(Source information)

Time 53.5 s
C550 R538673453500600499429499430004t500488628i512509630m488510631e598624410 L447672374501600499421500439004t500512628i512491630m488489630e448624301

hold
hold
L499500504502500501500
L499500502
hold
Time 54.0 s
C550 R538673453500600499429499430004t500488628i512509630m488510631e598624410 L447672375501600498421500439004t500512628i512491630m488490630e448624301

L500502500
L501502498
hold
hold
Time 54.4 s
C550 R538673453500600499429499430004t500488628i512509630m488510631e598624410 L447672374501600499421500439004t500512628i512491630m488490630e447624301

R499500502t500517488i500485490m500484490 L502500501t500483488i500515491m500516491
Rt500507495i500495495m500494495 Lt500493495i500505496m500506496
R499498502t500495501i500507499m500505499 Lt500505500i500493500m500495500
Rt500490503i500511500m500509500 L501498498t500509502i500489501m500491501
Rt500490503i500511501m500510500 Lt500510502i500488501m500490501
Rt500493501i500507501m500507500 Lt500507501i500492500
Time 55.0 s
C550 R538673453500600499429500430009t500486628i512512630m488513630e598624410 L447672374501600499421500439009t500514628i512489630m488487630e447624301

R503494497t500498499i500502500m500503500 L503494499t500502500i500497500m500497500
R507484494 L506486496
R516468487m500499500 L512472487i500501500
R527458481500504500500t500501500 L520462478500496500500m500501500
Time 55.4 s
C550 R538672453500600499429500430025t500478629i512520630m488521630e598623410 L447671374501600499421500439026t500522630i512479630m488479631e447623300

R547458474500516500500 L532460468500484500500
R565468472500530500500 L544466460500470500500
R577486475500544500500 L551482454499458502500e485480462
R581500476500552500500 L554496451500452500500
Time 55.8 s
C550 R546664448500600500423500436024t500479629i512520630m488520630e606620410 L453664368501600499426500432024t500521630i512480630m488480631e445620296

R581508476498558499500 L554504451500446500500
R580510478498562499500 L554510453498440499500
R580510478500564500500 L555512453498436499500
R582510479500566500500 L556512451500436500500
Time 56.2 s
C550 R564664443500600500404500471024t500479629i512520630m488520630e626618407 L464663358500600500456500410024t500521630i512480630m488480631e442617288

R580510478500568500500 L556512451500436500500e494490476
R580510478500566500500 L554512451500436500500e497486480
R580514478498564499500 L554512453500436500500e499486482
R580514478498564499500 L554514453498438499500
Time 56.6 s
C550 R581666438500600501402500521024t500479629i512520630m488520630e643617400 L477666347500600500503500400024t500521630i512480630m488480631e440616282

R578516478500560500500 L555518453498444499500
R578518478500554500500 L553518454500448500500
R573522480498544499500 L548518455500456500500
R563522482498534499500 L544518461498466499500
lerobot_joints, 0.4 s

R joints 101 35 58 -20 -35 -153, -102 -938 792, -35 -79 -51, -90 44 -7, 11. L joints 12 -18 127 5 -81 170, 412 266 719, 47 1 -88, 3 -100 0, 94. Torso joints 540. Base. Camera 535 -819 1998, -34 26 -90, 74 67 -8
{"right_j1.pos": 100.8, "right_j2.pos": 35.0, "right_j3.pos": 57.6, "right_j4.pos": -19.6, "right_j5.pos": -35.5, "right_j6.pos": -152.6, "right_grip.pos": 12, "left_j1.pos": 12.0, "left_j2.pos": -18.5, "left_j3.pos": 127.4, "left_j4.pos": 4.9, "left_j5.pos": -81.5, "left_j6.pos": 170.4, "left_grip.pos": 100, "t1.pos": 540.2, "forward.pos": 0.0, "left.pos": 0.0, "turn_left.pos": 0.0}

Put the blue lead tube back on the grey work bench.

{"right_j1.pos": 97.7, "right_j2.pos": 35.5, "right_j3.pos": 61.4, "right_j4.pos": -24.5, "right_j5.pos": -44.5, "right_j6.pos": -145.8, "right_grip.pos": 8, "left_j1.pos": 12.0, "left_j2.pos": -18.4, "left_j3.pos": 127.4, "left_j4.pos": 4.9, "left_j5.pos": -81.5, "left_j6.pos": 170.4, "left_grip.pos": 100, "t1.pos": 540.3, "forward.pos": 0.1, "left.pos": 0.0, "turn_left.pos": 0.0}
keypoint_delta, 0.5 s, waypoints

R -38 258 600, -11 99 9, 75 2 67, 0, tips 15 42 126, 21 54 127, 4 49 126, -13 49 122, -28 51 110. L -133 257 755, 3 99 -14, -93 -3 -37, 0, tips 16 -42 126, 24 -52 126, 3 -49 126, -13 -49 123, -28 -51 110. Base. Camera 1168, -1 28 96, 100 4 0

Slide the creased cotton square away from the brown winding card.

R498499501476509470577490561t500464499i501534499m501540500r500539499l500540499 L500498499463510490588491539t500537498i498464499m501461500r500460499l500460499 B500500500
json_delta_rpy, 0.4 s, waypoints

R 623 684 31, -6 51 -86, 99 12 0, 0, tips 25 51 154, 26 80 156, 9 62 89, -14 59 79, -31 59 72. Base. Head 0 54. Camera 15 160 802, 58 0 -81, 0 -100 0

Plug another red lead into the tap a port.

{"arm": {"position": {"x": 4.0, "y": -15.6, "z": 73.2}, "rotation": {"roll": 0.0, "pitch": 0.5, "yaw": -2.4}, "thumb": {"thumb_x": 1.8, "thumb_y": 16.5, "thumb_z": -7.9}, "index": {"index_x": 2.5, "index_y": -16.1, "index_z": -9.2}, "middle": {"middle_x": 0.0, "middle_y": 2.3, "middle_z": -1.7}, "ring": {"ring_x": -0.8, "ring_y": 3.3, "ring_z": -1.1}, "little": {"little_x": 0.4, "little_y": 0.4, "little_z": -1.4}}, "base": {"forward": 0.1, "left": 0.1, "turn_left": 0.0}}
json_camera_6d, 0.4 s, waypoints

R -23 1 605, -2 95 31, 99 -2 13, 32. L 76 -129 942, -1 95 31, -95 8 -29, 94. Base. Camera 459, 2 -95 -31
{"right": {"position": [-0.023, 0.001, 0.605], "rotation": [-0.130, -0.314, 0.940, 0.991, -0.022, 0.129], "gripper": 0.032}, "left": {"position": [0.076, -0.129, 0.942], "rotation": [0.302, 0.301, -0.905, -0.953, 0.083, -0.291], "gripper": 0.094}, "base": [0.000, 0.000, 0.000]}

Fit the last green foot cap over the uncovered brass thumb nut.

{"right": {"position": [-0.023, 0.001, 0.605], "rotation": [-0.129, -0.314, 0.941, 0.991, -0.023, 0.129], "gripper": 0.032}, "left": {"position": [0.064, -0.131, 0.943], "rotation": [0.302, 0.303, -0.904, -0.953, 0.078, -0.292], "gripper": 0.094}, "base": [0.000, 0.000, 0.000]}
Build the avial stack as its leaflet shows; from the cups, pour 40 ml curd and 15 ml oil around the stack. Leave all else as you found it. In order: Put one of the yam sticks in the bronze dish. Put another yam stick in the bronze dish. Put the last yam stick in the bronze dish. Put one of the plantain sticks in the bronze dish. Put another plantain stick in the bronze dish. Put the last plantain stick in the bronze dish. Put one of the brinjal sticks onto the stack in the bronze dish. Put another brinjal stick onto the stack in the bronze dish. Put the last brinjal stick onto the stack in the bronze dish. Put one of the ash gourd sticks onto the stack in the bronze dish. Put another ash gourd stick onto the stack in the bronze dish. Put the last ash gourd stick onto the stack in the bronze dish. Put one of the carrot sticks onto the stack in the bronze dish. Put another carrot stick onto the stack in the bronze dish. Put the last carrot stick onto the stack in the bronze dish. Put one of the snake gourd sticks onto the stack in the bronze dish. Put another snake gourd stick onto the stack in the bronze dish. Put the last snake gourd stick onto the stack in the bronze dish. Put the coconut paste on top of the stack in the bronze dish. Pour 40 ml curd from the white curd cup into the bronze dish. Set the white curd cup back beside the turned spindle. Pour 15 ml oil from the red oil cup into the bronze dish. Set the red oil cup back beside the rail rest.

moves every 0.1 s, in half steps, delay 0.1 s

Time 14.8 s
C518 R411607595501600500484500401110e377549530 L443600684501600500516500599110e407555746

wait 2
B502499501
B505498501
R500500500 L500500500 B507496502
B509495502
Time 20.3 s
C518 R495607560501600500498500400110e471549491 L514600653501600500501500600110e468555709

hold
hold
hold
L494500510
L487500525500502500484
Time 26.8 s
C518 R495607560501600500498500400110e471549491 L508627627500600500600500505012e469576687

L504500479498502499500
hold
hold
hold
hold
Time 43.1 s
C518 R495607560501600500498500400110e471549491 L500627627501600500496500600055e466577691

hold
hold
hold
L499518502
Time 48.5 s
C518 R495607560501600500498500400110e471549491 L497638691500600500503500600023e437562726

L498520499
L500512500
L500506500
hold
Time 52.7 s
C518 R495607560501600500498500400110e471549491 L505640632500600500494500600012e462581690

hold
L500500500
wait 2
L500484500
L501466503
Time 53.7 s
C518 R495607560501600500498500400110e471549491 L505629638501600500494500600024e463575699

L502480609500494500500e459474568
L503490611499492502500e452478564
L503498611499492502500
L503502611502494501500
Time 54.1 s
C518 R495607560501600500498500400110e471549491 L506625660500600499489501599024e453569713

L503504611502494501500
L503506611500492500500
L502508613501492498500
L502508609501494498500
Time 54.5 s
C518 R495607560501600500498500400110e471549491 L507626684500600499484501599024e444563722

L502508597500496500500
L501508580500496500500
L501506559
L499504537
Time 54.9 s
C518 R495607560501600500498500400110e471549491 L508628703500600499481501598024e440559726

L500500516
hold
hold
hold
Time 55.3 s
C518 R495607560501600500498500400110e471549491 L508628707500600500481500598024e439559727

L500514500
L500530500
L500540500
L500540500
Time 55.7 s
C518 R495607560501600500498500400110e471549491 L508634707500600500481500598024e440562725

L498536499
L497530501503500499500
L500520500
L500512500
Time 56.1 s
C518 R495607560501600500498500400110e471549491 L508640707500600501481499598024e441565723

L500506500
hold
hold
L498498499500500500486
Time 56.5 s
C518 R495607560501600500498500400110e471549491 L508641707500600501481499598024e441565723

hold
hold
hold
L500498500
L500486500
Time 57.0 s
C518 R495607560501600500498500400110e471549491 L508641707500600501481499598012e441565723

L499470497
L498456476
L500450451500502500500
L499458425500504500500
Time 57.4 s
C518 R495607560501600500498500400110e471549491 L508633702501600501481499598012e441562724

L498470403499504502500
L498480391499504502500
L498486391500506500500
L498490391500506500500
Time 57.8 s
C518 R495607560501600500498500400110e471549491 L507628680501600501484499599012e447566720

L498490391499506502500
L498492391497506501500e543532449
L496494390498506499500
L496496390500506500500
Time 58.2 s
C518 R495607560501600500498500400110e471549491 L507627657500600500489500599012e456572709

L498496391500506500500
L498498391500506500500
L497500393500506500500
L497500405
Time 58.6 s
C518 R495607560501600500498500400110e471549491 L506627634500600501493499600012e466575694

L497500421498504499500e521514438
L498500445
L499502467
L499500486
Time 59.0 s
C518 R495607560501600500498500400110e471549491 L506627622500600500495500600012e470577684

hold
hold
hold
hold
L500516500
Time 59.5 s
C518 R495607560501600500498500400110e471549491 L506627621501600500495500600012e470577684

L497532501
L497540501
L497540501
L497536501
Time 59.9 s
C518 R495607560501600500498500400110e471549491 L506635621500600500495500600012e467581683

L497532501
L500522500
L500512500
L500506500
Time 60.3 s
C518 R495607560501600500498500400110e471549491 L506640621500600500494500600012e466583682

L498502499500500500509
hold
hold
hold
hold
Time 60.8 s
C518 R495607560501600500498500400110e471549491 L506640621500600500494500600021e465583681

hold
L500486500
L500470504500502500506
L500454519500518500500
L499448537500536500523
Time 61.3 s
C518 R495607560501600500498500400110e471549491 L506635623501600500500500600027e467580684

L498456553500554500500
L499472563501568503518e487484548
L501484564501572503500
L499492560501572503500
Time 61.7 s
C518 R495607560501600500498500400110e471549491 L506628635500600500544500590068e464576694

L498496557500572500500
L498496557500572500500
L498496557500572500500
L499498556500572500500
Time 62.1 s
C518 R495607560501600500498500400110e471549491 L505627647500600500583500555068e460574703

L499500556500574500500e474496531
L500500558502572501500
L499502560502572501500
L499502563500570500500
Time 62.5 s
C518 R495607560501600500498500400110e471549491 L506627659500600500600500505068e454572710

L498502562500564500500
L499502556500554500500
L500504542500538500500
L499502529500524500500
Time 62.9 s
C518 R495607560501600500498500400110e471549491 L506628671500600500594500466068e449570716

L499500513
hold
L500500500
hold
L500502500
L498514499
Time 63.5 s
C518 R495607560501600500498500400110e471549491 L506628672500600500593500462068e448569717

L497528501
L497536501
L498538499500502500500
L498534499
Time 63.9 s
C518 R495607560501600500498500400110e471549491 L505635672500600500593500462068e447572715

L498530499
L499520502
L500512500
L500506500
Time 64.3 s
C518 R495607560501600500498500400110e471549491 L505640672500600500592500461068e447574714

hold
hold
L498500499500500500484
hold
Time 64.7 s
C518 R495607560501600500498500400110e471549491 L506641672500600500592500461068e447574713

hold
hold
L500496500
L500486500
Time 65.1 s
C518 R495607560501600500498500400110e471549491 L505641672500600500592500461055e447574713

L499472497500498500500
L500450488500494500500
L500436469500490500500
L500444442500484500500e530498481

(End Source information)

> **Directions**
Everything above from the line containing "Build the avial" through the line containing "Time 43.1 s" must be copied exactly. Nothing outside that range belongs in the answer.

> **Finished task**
Build the avial stack as its leaflet shows; from the cups, pour 40 ml curd and 15 ml oil around the stack. Leave all else as you found it. In order: Put one of the yam sticks in the bronze dish. Put another yam stick in the bronze dish. Put the last yam stick in the bronze dish. Put one of the plantain sticks in the bronze dish. Put another plantain stick in the bronze dish. Put the last plantain stick in the bronze dish. Put one of the brinjal sticks onto the stack in the bronze dish. Put another brinjal stick onto the stack in the bronze dish. Put the last brinjal stick onto the stack in the bronze dish. Put one of the ash gourd sticks onto the stack in the bronze dish. Put another ash gourd stick onto the stack in the bronze dish. Put the last ash gourd stick onto the stack in the bronze dish. Put one of the carrot sticks onto the stack in the bronze dish. Put another carrot stick onto the stack in the bronze dish. Put the last carrot stick onto the stack in the bronze dish. Put one of the snake gourd sticks onto the stack in the bronze dish. Put another snake gourd stick onto the stack in the bronze dish. Put the last snake gourd stick onto the stack in the bronze dish. Put the coconut paste on top of the stack in the bronze dish. Pour 40 ml curd from the white curd cup into the bronze dish. Set the white curd cup back beside the turned spindle. Pour 15 ml oil from the red oil cup into the bronze dish. Set the red oil cup back beside the rail rest.

moves every 0.1 s, in half steps, delay 0.1 s

Time 14.8 s
C518 R411607595501600500484500401110e377549530 L443600684501600500516500599110e407555746

wait 2
B502499501
B505498501
R500500500 L500500500 B507496502
B509495502
Time 20.3 s
C518 R495607560501600500498500400110e471549491 L514600653501600500501500600110e468555709

hold
hold
hold
L494500510
L487500525500502500484
Time 26.8 s
C518 R495607560501600500498500400110e471549491 L508627627500600500600500505012e469576687

L504500479498502499500
hold
hold
hold
hold
Time 43.1 s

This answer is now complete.